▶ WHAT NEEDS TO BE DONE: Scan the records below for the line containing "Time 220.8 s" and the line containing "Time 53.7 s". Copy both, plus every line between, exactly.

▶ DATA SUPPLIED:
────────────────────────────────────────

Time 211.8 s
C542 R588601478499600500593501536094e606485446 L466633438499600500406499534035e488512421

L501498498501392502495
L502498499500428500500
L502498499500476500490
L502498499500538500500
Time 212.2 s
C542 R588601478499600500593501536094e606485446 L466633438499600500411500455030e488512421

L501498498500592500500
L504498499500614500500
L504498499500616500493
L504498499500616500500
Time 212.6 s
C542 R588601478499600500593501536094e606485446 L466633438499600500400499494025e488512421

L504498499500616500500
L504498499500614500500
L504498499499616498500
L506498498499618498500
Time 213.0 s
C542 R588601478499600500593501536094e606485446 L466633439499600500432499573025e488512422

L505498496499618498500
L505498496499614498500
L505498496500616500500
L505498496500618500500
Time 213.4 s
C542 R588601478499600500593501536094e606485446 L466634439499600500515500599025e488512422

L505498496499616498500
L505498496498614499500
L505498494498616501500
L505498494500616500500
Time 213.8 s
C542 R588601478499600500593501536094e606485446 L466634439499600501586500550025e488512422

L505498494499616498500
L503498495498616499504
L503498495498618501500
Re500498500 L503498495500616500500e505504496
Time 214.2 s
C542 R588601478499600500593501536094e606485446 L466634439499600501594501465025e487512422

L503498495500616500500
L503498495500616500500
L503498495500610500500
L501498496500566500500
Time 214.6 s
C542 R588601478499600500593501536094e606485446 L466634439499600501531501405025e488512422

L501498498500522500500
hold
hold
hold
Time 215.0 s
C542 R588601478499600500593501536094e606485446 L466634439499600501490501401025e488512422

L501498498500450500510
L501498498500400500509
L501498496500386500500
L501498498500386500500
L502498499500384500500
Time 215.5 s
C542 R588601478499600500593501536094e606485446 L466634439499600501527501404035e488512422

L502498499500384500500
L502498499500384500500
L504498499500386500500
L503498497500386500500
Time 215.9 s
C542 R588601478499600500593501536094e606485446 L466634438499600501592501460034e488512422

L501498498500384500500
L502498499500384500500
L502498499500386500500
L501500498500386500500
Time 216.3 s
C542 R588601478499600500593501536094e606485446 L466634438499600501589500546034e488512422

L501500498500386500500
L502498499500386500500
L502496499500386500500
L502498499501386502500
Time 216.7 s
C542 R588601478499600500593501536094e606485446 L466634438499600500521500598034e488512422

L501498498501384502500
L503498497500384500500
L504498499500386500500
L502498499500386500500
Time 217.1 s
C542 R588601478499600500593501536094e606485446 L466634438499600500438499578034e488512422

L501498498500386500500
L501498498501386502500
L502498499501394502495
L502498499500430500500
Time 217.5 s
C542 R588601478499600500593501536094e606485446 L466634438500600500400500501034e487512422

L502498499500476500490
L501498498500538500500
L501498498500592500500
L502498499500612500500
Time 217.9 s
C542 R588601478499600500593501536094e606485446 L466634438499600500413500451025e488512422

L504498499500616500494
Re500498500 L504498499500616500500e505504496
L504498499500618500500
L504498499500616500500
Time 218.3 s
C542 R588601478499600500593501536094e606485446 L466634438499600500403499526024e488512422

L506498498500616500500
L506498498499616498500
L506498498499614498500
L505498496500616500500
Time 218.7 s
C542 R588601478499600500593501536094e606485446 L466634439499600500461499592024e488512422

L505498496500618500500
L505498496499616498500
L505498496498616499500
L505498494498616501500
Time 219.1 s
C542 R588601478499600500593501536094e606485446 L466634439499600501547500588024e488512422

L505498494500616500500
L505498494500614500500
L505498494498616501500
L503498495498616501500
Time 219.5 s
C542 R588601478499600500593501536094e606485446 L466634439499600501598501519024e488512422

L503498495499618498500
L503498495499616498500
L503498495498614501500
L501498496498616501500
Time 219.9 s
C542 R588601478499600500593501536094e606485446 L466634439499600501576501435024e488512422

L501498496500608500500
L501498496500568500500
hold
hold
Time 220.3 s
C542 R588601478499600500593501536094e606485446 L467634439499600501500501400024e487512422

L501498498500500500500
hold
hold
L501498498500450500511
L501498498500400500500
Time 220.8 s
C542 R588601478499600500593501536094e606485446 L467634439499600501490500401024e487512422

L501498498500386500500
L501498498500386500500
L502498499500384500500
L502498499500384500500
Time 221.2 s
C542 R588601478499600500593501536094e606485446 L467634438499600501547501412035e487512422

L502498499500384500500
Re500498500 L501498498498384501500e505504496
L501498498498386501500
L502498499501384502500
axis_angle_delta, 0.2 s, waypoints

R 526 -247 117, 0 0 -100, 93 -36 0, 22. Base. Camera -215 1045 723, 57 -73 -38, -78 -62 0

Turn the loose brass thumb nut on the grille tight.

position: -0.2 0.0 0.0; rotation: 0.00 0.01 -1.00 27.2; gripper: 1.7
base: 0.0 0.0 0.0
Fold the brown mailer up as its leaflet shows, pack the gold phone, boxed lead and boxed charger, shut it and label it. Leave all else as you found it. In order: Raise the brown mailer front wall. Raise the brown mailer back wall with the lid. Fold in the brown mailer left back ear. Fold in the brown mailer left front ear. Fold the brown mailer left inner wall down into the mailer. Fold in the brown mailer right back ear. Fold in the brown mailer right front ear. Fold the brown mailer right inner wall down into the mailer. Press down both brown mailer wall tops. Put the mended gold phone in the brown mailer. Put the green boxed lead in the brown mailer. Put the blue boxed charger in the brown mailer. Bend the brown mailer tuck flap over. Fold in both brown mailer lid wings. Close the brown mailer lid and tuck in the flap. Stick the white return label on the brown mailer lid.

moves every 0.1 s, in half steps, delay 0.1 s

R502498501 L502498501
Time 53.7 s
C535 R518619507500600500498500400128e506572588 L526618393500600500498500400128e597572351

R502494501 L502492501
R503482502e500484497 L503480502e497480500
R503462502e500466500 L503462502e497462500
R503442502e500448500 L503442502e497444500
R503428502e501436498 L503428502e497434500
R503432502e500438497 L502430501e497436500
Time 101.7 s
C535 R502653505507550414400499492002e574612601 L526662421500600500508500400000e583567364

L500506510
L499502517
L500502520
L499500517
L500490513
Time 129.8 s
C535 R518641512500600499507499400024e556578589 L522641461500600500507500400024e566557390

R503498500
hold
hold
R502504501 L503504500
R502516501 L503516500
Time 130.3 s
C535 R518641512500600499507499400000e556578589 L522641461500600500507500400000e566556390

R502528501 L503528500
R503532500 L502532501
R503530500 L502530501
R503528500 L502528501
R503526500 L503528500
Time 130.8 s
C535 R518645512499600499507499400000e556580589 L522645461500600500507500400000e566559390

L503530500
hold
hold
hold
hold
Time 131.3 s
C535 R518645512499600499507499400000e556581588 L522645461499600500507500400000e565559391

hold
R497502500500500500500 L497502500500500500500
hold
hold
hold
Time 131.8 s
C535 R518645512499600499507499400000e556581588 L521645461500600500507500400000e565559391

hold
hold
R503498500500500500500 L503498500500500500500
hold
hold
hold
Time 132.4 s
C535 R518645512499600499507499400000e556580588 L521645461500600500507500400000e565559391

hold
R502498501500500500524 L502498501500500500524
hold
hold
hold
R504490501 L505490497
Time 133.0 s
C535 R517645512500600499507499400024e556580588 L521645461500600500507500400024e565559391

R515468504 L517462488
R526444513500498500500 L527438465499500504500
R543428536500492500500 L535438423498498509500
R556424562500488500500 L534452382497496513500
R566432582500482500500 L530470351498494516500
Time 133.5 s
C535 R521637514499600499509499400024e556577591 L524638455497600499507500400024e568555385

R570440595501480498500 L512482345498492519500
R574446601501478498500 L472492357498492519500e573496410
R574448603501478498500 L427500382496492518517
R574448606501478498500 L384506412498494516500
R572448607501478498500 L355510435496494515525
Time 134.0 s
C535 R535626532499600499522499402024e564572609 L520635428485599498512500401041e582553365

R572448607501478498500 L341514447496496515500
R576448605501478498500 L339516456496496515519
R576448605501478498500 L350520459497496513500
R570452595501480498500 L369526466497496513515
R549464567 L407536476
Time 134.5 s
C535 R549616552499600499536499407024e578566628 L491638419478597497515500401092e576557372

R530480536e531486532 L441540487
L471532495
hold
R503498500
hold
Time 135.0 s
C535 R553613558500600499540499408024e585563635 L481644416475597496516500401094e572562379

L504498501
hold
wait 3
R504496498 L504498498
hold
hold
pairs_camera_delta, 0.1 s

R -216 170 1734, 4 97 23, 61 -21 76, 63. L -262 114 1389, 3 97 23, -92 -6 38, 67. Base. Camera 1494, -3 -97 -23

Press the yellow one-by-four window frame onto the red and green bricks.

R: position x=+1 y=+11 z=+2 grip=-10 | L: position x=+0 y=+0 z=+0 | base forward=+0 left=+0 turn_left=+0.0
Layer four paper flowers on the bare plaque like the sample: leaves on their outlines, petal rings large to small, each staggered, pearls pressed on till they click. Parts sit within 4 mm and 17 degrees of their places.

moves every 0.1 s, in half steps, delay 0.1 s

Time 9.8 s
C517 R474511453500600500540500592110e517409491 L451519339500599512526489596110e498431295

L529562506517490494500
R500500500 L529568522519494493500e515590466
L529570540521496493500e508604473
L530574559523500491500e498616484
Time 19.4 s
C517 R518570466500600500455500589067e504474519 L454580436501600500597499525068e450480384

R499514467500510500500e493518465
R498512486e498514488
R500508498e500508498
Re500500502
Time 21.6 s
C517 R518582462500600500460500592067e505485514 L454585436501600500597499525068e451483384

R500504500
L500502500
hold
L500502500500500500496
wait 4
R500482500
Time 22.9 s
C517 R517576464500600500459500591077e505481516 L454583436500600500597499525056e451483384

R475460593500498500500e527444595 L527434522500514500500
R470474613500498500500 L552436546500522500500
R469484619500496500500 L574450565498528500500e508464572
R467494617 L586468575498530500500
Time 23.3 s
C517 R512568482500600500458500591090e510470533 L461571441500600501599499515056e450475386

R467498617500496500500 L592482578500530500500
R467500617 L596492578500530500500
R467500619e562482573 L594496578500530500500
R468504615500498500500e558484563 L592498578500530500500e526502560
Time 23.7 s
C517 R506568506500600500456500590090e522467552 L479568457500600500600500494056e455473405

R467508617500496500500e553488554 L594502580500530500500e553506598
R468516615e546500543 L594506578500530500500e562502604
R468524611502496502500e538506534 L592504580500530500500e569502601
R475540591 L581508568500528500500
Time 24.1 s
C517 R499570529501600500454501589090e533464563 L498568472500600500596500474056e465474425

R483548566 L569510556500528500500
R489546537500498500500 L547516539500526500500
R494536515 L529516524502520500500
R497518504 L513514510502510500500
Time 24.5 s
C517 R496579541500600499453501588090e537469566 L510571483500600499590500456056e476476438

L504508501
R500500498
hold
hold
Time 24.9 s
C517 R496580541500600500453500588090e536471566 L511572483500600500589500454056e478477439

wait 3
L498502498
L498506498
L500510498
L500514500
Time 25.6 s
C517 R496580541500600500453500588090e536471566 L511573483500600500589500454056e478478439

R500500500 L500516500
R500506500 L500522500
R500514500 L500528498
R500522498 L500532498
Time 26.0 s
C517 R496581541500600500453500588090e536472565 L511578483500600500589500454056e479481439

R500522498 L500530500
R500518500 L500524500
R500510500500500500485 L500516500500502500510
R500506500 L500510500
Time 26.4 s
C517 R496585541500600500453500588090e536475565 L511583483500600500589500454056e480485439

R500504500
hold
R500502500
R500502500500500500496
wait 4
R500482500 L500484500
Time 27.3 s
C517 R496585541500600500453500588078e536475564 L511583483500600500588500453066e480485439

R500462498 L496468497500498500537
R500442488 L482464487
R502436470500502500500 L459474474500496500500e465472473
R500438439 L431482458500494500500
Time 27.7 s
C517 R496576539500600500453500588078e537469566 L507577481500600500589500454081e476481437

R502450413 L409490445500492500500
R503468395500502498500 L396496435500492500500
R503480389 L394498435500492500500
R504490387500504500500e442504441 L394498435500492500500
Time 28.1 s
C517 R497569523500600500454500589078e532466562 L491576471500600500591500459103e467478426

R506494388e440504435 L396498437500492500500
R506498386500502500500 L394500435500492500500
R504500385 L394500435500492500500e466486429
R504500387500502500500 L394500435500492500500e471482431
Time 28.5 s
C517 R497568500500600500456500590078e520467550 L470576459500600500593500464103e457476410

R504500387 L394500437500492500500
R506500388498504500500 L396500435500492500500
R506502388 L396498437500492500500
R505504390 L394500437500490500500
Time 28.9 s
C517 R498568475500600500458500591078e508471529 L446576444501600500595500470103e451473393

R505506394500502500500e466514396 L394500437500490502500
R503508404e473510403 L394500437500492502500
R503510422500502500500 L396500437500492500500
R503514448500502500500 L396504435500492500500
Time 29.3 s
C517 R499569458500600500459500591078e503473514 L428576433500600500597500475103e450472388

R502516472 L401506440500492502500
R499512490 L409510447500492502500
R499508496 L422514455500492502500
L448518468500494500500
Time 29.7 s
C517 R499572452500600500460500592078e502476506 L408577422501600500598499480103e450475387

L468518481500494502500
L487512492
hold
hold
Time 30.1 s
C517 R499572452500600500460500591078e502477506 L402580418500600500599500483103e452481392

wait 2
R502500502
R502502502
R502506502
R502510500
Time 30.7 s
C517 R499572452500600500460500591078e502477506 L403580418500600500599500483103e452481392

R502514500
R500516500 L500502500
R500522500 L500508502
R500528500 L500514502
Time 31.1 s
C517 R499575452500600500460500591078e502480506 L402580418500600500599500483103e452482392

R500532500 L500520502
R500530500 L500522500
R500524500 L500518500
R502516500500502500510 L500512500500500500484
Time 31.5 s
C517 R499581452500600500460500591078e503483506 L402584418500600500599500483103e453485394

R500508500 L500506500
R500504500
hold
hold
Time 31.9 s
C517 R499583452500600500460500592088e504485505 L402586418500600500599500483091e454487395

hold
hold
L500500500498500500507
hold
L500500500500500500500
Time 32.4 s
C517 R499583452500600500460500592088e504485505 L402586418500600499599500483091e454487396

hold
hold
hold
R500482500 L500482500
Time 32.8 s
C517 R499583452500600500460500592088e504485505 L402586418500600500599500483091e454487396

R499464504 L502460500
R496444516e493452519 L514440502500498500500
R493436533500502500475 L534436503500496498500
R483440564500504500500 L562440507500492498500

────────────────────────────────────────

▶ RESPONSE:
Time 220.8 s
C542 R588601478499600500593501536094e606485446 L467634439499600501490500401024e487512422

L501498498500386500500
L501498498500386500500
L502498499500384500500
L502498499500384500500
Time 221.2 s
C542 R588601478499600500593501536094e606485446 L467634438499600501547501412035e487512422

L502498499500384500500
Re500498500 L501498498498384501500e505504496
L501498498498386501500
L502498499501384502500
axis_angle_delta, 0.2 s, waypoints

R 526 -247 117, 0 0 -100, 93 -36 0, 22. Base. Camera -215 1045 723, 57 -73 -38, -78 -62 0

Turn the loose brass thumb nut on the grille tight.

position: -0.2 0.0 0.0; rotation: 0.00 0.01 -1.00 27.2; gripper: 1.7
base: 0.0 0.0 0.0
Fold the brown mailer up as its leaflet shows, pack the gold phone, boxed lead and boxed charger, shut it and label it. Leave all else as you found it. In order: Raise the brown mailer front wall. Raise the brown mailer back wall with the lid. Fold in the brown mailer left back ear. Fold in the brown mailer left front ear. Fold the brown mailer left inner wall down into the mailer. Fold in the brown mailer right back ear. Fold in the brown mailer right front ear. Fold the brown mailer right inner wall down into the mailer. Press down both brown mailer wall tops. Put the mended gold phone in the brown mailer. Put the green boxed lead in the brown mailer. Put the blue boxed charger in the brown mailer. Bend the brown mailer tuck flap over. Fold in both brown mailer lid wings. Close the brown mailer lid and tuck in the flap. Stick the white return label on the brown mailer lid.

moves every 0.1 s, in half steps, delay 0.1 s

R502498501 L502498501
Time 53.7 s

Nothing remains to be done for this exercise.